Ursula K. Le Guin’in başyapıtı Mülksüzler 1974 yılında yazılmış olan bilim kurgu temelli anarşist bir ütopyadır denilebilir. Bu eser ütopya olarak nitelense de okuyanlarınız hak verecektir ki öyle hayallerimizdeki anarşizmi anlattığı falan yoktur. Ve hatta Urras’ın kokuşmuş gerçekliği –kapitalizmin karanlık yüzü- Anarres’in çelişkileri kadar bile işlenememiştir. Belki de Ursula bizlere anarşizmin kat etmesi gereken yolları gösterirken bir ütopyanın yolunu açmıştır, kim bilir.
Ursula’nın ütopya içindeki distopyası Urras gezegenidir. Bu gezegen kapitalizmin hüküm sürdüğü, kokuşmuş efendilerin fakir halkın sırtından geçindiği, her şeyin kâr marjlı düşünüldüğü bildiğiniz günümüz dünyasıdır aslında. Bu çarpık düzene Odo önderliğinde başkaldıran anarşistler olmuşsa da düzeni yıkamamışlar ve Anarres isimli yüzde 99’u çöl olan bir gezegene sürülmüşlerdir. İşte bizim hikâyemiz de buraya sürülen bir avuç Odocu’nun kurduğu anarşist ütopyada başlar.

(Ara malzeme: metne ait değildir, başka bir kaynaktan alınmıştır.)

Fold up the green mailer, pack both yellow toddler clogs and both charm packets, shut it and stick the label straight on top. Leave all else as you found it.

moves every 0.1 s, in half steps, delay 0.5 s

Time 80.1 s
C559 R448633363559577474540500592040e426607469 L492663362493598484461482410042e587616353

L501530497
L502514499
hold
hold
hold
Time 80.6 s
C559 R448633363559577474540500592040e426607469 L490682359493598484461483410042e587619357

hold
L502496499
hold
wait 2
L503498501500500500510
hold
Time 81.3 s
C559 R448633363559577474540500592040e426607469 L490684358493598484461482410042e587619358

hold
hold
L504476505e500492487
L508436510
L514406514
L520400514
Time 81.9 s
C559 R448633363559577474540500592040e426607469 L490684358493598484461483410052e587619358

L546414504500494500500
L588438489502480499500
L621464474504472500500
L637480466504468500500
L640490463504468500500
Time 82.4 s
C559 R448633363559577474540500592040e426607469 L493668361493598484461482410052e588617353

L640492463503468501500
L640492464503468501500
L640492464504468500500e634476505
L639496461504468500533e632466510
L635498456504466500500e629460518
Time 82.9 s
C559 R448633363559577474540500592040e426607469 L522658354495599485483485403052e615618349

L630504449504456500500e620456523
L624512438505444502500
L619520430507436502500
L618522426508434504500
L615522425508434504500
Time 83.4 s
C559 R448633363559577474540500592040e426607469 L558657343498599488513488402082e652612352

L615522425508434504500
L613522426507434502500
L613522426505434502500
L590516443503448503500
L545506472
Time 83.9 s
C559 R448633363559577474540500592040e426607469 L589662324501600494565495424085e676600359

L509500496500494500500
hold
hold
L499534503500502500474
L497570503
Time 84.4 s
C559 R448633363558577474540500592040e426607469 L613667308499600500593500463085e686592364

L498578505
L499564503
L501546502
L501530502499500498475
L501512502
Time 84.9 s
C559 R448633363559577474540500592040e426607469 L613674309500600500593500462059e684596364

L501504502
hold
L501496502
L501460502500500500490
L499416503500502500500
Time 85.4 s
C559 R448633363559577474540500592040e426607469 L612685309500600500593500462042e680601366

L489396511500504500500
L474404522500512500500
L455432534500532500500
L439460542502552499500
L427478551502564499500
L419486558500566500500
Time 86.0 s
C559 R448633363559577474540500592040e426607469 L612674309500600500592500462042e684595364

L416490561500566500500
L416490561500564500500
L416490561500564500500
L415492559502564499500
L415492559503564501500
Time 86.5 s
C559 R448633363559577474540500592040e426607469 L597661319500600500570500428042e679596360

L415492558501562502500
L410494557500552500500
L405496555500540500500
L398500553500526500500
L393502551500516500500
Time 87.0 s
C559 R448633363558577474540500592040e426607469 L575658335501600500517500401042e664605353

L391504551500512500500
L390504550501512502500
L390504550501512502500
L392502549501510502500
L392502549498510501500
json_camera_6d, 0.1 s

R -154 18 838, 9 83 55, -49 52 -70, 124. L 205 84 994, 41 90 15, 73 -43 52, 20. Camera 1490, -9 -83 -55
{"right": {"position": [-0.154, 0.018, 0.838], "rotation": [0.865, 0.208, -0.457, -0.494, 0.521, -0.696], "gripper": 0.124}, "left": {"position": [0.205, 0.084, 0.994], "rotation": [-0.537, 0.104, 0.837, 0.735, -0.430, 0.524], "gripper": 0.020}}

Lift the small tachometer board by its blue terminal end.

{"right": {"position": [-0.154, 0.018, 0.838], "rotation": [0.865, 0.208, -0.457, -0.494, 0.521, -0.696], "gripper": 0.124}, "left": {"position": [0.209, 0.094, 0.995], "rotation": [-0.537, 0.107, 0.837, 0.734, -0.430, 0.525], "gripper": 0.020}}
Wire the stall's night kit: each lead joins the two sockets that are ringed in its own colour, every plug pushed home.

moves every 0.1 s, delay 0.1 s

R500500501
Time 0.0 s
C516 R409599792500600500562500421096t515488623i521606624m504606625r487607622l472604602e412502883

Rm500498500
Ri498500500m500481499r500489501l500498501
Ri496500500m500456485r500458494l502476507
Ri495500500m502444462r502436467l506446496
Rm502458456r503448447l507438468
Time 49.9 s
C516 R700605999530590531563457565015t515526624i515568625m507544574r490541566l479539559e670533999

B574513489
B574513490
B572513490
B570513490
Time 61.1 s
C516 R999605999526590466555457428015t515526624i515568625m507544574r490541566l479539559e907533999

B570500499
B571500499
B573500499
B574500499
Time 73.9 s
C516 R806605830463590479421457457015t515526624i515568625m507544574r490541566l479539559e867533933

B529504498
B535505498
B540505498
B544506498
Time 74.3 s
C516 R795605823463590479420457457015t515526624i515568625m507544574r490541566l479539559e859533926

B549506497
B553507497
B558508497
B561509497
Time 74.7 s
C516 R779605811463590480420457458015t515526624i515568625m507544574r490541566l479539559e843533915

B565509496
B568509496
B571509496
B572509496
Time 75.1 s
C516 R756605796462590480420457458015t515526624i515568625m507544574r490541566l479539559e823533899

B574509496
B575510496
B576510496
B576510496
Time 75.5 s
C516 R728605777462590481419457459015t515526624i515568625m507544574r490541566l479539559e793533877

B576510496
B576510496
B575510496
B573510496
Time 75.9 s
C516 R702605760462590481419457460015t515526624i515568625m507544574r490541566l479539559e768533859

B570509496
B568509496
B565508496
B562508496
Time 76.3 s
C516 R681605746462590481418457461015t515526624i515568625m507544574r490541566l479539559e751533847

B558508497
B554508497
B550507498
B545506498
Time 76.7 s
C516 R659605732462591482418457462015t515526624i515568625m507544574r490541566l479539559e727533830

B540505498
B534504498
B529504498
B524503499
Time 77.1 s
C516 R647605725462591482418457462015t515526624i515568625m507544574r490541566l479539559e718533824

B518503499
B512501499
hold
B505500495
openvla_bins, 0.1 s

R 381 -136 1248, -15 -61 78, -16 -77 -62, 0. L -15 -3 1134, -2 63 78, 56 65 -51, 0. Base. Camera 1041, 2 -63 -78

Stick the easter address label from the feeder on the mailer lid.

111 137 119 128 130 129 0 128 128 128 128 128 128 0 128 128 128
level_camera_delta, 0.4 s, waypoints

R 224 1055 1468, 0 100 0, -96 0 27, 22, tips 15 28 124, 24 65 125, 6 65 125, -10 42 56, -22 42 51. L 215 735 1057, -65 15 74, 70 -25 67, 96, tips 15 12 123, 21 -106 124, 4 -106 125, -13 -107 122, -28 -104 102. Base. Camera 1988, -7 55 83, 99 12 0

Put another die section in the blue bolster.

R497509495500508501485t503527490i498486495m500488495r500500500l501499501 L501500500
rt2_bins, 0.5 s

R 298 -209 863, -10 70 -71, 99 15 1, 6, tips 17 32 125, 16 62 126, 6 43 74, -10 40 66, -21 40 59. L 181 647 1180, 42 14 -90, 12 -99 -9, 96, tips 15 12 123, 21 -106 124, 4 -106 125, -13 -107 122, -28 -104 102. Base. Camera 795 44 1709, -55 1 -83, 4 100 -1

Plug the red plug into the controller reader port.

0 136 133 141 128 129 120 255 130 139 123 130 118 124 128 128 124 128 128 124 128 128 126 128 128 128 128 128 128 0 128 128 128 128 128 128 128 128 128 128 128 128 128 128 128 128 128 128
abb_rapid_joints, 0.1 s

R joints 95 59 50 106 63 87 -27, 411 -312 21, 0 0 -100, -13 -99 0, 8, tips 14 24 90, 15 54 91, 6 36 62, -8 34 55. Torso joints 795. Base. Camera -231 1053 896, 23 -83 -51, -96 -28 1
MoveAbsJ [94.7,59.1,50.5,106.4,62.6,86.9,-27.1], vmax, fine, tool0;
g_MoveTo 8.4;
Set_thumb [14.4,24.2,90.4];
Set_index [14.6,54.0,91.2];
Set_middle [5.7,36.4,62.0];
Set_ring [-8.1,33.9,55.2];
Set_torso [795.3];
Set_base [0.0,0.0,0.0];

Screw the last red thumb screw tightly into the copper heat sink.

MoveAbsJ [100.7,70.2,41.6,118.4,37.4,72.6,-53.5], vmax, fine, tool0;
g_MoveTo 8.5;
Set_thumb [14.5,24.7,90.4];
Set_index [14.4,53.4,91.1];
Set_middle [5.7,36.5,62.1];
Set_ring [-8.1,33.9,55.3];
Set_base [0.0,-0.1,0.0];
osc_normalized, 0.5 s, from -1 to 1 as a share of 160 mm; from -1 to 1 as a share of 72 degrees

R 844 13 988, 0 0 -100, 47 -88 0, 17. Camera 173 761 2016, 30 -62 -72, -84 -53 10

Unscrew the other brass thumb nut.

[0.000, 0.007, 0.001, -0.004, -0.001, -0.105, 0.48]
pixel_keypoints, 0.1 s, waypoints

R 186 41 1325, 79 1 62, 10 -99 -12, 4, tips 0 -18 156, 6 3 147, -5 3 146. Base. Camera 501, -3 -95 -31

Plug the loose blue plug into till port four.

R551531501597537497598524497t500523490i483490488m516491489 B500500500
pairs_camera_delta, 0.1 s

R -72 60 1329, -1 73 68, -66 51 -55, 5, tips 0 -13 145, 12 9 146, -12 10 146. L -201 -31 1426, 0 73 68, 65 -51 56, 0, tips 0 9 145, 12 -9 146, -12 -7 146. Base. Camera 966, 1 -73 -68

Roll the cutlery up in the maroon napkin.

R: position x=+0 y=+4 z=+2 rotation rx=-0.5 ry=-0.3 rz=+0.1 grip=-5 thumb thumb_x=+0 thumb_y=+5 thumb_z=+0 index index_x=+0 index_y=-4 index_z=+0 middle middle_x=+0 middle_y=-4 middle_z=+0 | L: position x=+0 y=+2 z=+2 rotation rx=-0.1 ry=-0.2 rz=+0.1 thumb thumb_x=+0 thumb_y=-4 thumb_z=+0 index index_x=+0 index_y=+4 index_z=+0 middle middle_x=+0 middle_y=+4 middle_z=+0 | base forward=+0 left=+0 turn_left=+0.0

Kitaba adını veren mülksüzler, Anarreslilerdir. Çünkü hiçbir şeye sahip değillerdir. Ne bir mülk, ne bir toprak. Çocukları dahi kendilerinin değildir. Herkesin her şeyi paylaştığı, çalışmanın zorunsuz olduğu ve fakat çalışmamanın da ayıplandığı bir yerdir burası.
Odo’dan kuşaklar sonra Shevek isimli bir bilim insanının hikâyesi üzerinden bu ütopyanın işleyişini çözeriz. İnsan ilişkilerinden sendikal faaliyetlere, yaşam düzenlerinden düzensizlikteki düzene kadar bir bir işlenir ütopya.
Kurak, sıcak, tatsız ama gerçekliği içinde ve özgürlük üzerinden anlatılır Odocu anarşizm. Ursula Odoculuk için Tao’cu biçimiyle Shelley ve Kropotkin’in, Goldman ve Goodman’in geliştirdiği anarşizm olarak tanımlar.
Shevek ve Urras eksenin de bu sefer ana gezegenleri olan Urras’ı anlatır Ursula bizlere. Anlattığı Shevek’in görebildiği kadarsa da zamanla arka yüzü de görünür kapitalizmin. Ve umutsuz insanların dünyasına aralanır kapımız. Ölünce Anarres’te uyanmayı dilediğini öğreniriz Urras’ın ezilen halkının. Anarres bir rüyadır onlar için. Ve hikâye iki dünya arasında akıp gitmeye devam eder. Daha fazla detay vermeden sizlere Mülksüzler’den iki alıntı ile veda edeyim:
“Bir hırsız yaratmak için, bir sahip yaratın; suç yaratmak istiyorsanız yasalar koyun.”
“Oiie: İnsanları düzen için de tutan ne? Neden birbirlerini soyup öldürmüyorlar? Shevek: Hiç kimse çalınacak bir şeye sahip değil. Eğer bir şeyi istersen gidip depodan alabilirsin. Şiddete gelince, bilemiyorum. Oiie, durup dururken beni öldürür müydün? Eğer öldürmek isteseydin, buna karşı çıkarılan bir yasa seni engeller miydi? Zorlama, düzeni sağlamanın en etkisiz yoludur.”